Klachten kunnen het beste worden voorkomen door de blootstelling aan smog te verminderen. Mensen die gevoelig zijn voor smog, kunnen bij (de kans op) smog (zware) lichamelijke inspanning het beste beperken of zelfs vermijden.

Smog door ozon komt voor in de zomermaanden en is het hevigst aan het eind van de middag en in de vroege avond. De blootstelling kan worden verminderd door gedurende deze periode binnen te blijven, omdat de ozonconcentraties binnen lager zijn.

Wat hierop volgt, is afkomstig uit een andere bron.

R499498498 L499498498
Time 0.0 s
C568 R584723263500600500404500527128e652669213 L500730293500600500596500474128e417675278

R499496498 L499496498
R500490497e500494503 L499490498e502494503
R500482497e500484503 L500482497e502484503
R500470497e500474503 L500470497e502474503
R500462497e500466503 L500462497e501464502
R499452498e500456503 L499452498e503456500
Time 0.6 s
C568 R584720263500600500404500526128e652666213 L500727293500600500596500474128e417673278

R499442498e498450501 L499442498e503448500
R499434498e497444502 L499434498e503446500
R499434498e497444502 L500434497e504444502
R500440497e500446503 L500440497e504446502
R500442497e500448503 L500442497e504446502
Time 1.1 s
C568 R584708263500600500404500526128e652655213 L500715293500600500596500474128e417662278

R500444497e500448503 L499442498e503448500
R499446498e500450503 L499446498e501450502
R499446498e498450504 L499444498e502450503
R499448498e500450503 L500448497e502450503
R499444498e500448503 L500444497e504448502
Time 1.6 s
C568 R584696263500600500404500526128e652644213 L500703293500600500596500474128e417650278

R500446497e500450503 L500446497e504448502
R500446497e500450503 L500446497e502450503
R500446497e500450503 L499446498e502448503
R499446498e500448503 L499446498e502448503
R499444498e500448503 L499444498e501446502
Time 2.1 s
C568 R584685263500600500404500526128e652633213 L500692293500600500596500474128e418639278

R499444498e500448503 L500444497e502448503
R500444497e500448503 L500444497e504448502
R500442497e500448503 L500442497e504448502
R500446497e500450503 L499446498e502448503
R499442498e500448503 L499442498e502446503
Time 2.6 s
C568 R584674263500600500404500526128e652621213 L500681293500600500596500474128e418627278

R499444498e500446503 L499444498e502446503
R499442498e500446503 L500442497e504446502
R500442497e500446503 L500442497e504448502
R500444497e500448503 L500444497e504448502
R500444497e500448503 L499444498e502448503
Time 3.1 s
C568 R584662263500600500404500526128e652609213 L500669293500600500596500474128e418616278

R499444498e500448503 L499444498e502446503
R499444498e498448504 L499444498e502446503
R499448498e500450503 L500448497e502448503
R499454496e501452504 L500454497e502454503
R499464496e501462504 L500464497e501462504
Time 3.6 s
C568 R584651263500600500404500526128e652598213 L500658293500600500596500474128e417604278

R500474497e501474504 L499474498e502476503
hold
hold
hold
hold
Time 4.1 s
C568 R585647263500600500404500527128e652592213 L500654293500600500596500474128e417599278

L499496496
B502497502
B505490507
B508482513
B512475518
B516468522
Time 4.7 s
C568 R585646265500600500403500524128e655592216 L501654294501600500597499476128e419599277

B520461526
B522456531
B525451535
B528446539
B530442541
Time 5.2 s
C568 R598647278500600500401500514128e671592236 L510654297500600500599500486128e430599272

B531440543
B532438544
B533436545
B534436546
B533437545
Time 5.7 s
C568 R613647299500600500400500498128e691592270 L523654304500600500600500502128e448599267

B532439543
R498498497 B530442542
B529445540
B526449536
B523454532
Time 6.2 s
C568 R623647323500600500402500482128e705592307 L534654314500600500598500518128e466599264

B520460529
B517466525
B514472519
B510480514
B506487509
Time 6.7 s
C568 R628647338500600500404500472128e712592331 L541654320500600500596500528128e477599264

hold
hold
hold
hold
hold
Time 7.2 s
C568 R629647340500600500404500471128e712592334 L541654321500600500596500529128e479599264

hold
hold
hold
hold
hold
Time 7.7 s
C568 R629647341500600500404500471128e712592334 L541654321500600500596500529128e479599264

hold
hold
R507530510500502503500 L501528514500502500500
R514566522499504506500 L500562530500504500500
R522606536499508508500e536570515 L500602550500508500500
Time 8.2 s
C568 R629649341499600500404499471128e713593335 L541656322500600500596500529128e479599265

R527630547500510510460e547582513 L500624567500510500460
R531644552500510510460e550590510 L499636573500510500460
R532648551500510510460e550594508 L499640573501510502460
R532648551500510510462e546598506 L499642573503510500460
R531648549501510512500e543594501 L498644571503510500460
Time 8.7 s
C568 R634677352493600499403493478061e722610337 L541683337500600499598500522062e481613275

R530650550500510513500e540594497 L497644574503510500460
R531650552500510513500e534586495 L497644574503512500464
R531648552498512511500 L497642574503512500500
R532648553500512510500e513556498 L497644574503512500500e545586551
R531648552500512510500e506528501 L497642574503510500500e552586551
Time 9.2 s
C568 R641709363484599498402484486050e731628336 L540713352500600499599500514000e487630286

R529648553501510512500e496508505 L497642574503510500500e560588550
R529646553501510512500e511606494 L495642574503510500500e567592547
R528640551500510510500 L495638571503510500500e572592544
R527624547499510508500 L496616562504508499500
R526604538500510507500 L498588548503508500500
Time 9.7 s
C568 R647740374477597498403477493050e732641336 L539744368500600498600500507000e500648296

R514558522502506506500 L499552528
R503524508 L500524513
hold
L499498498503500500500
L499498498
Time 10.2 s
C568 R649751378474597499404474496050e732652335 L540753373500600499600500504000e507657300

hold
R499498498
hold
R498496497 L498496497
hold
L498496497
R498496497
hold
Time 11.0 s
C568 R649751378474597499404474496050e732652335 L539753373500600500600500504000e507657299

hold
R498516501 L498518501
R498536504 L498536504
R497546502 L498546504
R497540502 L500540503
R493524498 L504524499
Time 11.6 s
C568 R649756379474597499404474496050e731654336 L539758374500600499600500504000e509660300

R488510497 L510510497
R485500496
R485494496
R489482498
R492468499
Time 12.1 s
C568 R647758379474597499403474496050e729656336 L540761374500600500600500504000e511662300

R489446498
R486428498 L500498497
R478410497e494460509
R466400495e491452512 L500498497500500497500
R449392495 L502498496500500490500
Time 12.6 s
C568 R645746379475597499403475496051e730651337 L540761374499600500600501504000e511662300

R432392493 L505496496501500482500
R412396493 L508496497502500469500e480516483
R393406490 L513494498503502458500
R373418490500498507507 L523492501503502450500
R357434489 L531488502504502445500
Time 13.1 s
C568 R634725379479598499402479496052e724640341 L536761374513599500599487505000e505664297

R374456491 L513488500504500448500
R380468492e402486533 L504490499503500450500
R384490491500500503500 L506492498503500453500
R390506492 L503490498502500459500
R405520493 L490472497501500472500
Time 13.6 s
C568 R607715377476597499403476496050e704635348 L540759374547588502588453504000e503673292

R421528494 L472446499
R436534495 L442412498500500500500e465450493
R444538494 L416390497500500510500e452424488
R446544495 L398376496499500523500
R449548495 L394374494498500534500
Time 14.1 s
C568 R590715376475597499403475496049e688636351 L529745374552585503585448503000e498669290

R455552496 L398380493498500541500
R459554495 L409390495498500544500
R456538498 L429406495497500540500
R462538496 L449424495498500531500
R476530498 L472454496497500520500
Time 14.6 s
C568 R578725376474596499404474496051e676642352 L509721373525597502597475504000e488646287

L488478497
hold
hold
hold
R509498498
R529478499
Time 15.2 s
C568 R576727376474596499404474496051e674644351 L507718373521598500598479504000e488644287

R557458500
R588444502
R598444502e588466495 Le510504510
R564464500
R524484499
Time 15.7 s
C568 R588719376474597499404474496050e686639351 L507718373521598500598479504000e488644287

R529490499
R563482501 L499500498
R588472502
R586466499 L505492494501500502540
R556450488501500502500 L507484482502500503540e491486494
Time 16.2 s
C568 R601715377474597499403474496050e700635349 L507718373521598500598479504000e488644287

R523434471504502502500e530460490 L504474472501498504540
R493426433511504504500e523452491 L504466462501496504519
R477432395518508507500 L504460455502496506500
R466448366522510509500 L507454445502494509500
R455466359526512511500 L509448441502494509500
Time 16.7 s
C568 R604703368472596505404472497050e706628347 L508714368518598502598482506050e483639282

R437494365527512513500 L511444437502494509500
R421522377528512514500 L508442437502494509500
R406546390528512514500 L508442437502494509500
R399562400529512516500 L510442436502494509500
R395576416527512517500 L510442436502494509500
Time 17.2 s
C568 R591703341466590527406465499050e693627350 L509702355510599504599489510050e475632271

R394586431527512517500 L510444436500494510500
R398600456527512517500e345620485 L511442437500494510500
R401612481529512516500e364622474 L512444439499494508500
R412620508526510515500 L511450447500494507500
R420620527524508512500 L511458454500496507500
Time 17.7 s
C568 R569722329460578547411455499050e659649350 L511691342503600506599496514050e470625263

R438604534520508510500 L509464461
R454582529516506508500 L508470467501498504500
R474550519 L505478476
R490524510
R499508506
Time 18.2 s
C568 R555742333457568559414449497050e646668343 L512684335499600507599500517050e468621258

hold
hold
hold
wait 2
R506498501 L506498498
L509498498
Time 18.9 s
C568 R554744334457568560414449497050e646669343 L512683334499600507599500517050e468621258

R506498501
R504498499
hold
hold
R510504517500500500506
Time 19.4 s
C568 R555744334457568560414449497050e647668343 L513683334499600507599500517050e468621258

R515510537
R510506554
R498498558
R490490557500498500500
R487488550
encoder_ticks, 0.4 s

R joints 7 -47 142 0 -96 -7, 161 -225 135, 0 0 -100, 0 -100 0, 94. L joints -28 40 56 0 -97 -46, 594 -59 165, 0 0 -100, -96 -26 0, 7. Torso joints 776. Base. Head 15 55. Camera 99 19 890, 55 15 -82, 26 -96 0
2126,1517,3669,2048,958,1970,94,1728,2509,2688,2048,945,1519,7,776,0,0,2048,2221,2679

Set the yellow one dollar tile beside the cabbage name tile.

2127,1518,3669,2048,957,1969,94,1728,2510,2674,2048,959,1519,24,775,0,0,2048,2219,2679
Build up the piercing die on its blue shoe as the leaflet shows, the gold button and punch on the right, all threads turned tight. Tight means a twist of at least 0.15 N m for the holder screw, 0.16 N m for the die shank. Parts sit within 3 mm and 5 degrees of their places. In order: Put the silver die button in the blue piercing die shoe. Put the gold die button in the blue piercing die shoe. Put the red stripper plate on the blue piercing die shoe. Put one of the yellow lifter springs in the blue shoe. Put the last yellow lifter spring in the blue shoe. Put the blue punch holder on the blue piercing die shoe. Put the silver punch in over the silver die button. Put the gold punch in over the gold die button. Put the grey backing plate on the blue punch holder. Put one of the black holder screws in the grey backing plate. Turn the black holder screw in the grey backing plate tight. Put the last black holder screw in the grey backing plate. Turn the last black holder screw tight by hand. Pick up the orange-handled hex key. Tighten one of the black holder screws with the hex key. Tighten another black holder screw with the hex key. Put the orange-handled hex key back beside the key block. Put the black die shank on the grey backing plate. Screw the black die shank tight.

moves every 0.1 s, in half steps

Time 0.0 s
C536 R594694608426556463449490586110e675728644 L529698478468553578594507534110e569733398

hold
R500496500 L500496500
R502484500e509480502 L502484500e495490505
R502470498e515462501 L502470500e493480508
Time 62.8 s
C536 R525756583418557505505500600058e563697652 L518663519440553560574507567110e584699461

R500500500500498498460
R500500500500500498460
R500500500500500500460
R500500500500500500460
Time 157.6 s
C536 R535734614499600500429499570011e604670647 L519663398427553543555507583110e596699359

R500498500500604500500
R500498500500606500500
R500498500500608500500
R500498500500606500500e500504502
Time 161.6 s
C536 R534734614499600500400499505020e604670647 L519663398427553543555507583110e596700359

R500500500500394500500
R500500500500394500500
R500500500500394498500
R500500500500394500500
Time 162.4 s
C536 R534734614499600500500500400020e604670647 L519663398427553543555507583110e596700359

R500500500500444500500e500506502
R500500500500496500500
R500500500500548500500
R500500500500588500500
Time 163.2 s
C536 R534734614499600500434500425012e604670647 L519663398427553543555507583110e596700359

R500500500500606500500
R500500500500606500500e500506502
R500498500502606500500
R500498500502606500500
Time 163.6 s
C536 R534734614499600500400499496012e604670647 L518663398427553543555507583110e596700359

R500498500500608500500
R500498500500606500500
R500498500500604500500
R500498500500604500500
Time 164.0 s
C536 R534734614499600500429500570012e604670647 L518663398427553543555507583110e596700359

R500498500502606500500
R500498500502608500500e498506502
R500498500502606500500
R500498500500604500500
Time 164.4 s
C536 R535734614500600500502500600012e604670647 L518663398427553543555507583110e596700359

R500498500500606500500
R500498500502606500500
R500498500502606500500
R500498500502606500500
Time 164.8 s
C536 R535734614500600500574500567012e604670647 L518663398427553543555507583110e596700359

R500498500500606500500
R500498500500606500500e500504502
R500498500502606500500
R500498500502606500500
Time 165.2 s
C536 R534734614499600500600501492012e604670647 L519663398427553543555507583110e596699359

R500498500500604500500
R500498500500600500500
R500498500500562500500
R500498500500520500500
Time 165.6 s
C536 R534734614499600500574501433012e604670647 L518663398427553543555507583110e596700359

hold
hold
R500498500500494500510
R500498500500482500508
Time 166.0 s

Ook gedurende de jaarwisseling, wanneer de fijnstofconcentraties in de buitenlucht extreem hoog zijn door het afsteken van vuurwerk, is het voor mensen die gevoelig zijn voor effecten van luchtverontreiniging aan te raden om binnen te blijven en ramen, deuren en ventilatieroosters tijdelijk te sluiten.

Astma- en COPD-patiënten kunnen het beste hun medicijnen altijd bij zich hebben, vooral als ze buiten zijn. Bij twijfel over bepaalde gezondheidsklachten wordt geadviseerd de huisarts te raadplegen. Astma- en COPD-patiënten kunnen aan de huisarts ook advies vragen over het gebruik van een inhalator of puffer tijdens smogperiodes.